• Memristor-based Computation-in-Memory (CIM) has emerged as a compelling paradigm for designing energy-efficient  neural network hardware. However, memristors suffer from conductance variation issue, which introduces computational errors  in CIM hardware and leads to a degraded inference accuracy. In this paper, we present a new hardware-aware quantization to  mitigate the impact of conductance variation on CIM-based neural networks. To achieve this, we exploit the inherent truncation  of layer outputs that occurs during fixed-point arithmetic in CIM hardware. By tuning the bit-precision of weights, we align the  conductance variation-induced errors with output bits that get discarded during truncation. Thus, computational errors get  eliminated before reaching the next layer, resulting in a high inference accuracy. Results show that our approach effectively  mitigates the conductance variation impact on CIM hardware inference, without incurring any hardware overheads or design  changes. 

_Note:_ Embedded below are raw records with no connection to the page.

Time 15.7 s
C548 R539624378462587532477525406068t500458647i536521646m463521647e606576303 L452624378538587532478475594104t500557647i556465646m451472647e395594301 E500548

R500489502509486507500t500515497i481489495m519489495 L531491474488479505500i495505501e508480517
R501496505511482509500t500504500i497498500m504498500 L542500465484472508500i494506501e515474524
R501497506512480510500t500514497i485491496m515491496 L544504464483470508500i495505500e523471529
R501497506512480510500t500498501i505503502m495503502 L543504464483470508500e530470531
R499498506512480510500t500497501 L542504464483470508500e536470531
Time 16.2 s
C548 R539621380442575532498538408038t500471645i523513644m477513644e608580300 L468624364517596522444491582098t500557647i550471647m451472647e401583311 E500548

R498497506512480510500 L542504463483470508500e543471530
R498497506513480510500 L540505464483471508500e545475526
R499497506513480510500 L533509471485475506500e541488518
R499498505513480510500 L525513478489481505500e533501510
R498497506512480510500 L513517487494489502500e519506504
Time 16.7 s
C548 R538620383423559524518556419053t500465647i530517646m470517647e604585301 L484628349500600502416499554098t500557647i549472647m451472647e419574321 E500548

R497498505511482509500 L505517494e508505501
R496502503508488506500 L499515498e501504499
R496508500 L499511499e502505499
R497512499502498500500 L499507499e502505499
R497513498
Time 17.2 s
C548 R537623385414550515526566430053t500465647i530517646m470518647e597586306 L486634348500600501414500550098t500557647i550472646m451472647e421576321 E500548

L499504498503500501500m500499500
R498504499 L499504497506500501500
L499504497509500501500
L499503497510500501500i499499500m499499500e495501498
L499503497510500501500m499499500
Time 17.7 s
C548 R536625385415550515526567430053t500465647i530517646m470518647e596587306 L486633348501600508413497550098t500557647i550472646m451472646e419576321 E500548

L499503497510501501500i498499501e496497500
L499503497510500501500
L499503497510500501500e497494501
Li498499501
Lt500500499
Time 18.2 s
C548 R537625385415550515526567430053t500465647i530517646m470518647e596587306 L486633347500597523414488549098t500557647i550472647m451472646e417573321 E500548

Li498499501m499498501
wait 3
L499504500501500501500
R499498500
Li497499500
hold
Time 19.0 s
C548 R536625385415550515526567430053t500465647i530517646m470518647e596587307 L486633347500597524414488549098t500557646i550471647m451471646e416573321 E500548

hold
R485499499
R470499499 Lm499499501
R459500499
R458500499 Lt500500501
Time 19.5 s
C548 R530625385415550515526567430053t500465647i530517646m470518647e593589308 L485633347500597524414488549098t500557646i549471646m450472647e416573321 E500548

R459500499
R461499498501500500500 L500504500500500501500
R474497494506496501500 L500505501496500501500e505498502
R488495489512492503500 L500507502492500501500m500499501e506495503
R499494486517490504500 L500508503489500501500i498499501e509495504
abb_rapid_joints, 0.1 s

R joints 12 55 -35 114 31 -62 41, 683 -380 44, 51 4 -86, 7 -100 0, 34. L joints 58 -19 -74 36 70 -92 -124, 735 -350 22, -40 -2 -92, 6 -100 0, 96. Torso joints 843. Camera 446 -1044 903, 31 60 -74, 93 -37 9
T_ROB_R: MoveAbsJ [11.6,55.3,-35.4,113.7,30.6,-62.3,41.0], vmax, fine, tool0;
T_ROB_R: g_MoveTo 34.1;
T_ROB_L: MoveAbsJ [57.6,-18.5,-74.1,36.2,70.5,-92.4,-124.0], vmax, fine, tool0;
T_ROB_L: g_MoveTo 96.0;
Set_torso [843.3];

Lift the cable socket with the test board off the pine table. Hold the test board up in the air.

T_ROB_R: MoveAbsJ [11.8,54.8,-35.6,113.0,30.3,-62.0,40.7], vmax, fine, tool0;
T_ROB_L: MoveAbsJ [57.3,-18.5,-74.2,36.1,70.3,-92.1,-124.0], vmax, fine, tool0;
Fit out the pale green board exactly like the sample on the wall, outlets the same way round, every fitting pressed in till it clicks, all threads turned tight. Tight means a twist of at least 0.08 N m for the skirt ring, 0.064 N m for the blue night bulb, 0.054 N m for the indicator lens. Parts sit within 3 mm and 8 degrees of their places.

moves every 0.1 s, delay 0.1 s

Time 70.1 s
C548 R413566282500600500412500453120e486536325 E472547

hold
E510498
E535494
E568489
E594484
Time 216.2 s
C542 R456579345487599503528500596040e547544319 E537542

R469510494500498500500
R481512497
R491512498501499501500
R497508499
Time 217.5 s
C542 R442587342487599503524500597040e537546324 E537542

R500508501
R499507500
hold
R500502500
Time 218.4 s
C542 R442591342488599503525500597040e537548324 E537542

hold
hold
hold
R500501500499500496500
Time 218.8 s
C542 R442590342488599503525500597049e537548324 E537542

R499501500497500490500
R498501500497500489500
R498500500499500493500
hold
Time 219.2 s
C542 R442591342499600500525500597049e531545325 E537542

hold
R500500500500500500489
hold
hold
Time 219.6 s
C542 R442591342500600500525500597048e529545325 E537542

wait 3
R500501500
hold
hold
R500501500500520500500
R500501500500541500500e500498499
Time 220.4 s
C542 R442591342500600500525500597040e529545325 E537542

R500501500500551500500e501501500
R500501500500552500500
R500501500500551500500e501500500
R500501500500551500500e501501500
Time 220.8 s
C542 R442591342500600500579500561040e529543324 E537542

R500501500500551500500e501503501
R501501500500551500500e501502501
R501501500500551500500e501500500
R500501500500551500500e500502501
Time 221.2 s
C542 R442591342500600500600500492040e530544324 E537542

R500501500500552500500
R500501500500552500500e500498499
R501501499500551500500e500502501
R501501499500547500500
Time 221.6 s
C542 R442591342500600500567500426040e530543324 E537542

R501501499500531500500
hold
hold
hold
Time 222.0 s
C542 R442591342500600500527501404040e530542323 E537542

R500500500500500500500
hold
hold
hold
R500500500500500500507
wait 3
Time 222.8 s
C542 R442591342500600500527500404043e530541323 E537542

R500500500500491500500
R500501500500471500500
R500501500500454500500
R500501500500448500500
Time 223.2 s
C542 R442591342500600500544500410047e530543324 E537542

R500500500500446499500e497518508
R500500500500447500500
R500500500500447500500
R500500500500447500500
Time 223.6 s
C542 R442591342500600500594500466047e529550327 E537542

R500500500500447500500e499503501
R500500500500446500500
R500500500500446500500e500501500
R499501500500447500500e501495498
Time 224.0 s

  • This paper explores the applications of Large Language Models (LLMs) in AI accelerator design, specifically focusing on  high-quality code generation and Electronic Design Automation (EDA) script generation. We investigate the use of LLMs for  generating Verilog code, an essential task in Register Transfer Level (RTL) design. LLMs are trained to understand and generate Verilog code, which is fundamental for describing the behavior and structure of AI accelerators. Additionally, we delve into the  generation of EDA scripts crucial for designing these circuits, ensuring they meet essential Power, Performance, and Area (PPA) constraints. Our approach leverages Domain-Adaptive Tokenization and Model Fine-Tuning, and incorporates Retrieval  Augmented Generation (RAG) techniques to dynamically enrich the model's context, better handling the intricacies of hardware  design language and script generation. The results demonstrate that LLMs, when fine-tuned with domain-specific knowledge, not  only achieve high accuracy in code generation but also adapt effectively to generate EDA scripts. This application of LLMs could  significantly automate and optimize the workflow in AI accelerator design, leading to faster design cycles and more efficient  designs.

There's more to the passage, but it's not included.